The perpetrator of the Russia-linked state threat has been identified APT28 weaponized a security flaw in the Print Spooler component of Microsoft Windows to spread a previously unknown custom malware called GooseEgg.
The post-compromise tool, said to have been in use since at least June 2020 and possibly as early as April 2019, exploited a now-patched flaw that allowed privilege escalation (CVE-2022-38028, CVSS score: 7.8).
The issue was fixed by Microsoft as part of updates released in October 2022, with the US National Security Agency (NSA) credited for reporting the flaw at the time.
According to new findings from the tech giant’s threat intelligence team, APT28 – also called Fancy Bear and Forest Blizzard (formerly Strontium) – used the bug as a weapon in attacks against Ukrainian, European, and European governments, non-governmental organizations, education and transportation. Western and North American. sector organisations.
“Forest Blizzard used the tool […] to exploit the CVE-2022-38028 vulnerability in the Windows Print Spooler service by modifying a JavaScript constraints file and executing it with SYSTEM-level permissions,” the company said.
“Despite being a simple startup application, GooseEgg is able to spawn other applications specified on the command line with elevated permissions, allowing threat actors to support any subsequent objectives such as remote code execution, installing a backdoor and lateral movement through compromised networks.”
Forest Blizzard is believed to be affiliated with Unit 26165 of the Russian Federation’s military intelligence agency, the Main Intelligence Directorate of the General Staff of the Armed Forces of the Russian Federation (GRU).
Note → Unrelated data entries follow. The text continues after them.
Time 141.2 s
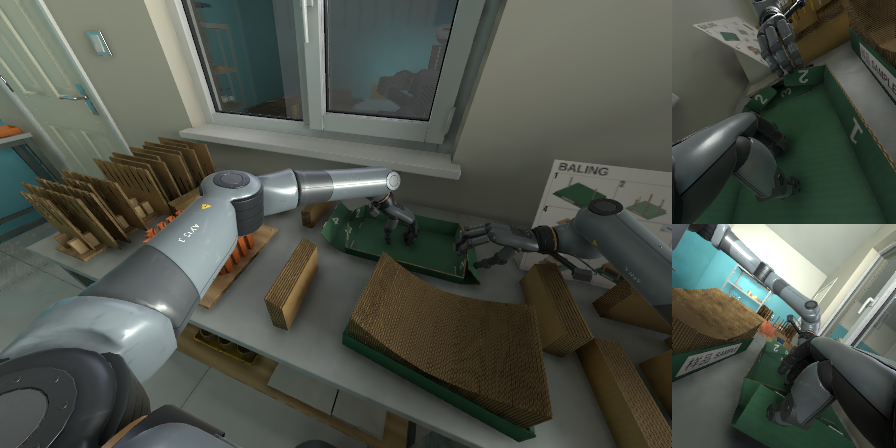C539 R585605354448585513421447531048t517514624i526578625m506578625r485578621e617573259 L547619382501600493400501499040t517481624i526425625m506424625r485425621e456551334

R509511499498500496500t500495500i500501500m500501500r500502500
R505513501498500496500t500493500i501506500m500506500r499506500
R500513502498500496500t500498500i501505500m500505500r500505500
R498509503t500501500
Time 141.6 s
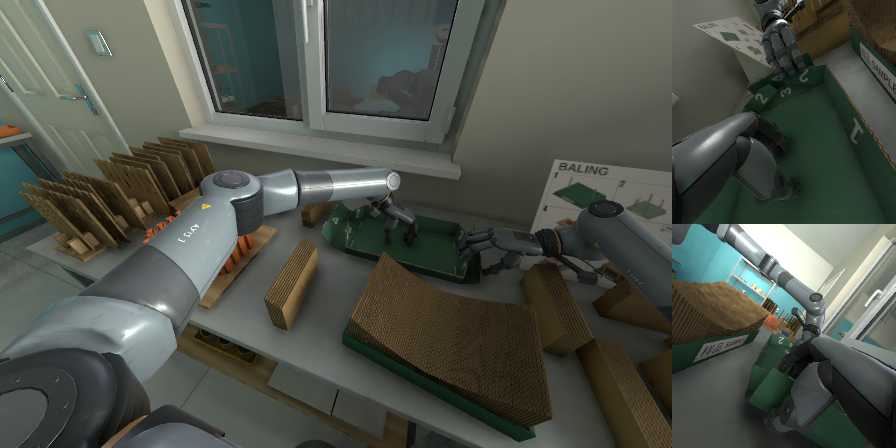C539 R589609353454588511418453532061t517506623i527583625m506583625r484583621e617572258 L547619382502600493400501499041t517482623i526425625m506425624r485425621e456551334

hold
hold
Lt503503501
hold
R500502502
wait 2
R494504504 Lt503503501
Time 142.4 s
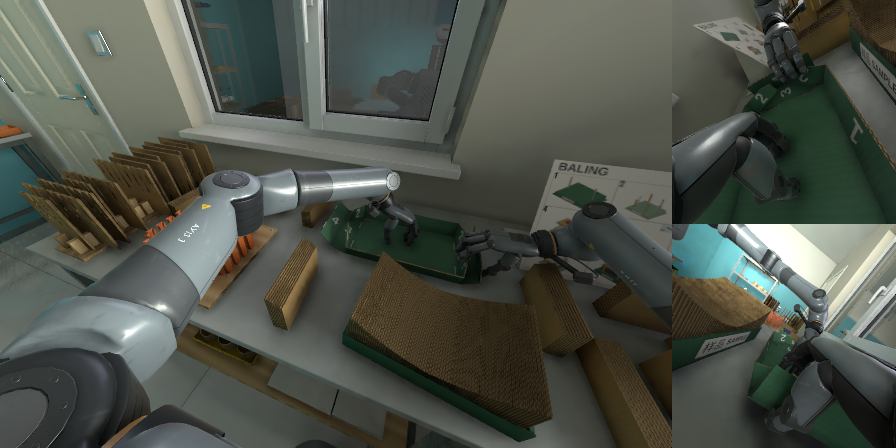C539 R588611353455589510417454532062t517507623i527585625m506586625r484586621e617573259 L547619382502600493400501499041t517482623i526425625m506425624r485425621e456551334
Active for nearly 15 years, the Kremlin-backed hacking group’s activities are predominantly geared toward gathering intelligence to support the Russian government’s foreign policy initiatives.
In recent months, APT28 hackers have also abused a privilege escalation flaw in Microsoft Outlook (CVE-2023-23397, CVSS score: 9.8) and a code execution bug in WinRAR (CVE-2023-38831 , CVSS score: 7.8), indicating their ability to quickly adopt public exploits into their business.
“Forest Blizzard’s goal in implementing GooseEgg is to gain high access to target systems and steal credentials and information,” Microsoft said. “GooseEgg is typically distributed with a batch script.”
The GooseEgg binary supports commands to trigger the exploit and launch a provided dynamic link library (DLL) or executable with elevated permissions. Also check whether the exploit was successfully activated using the whoami command.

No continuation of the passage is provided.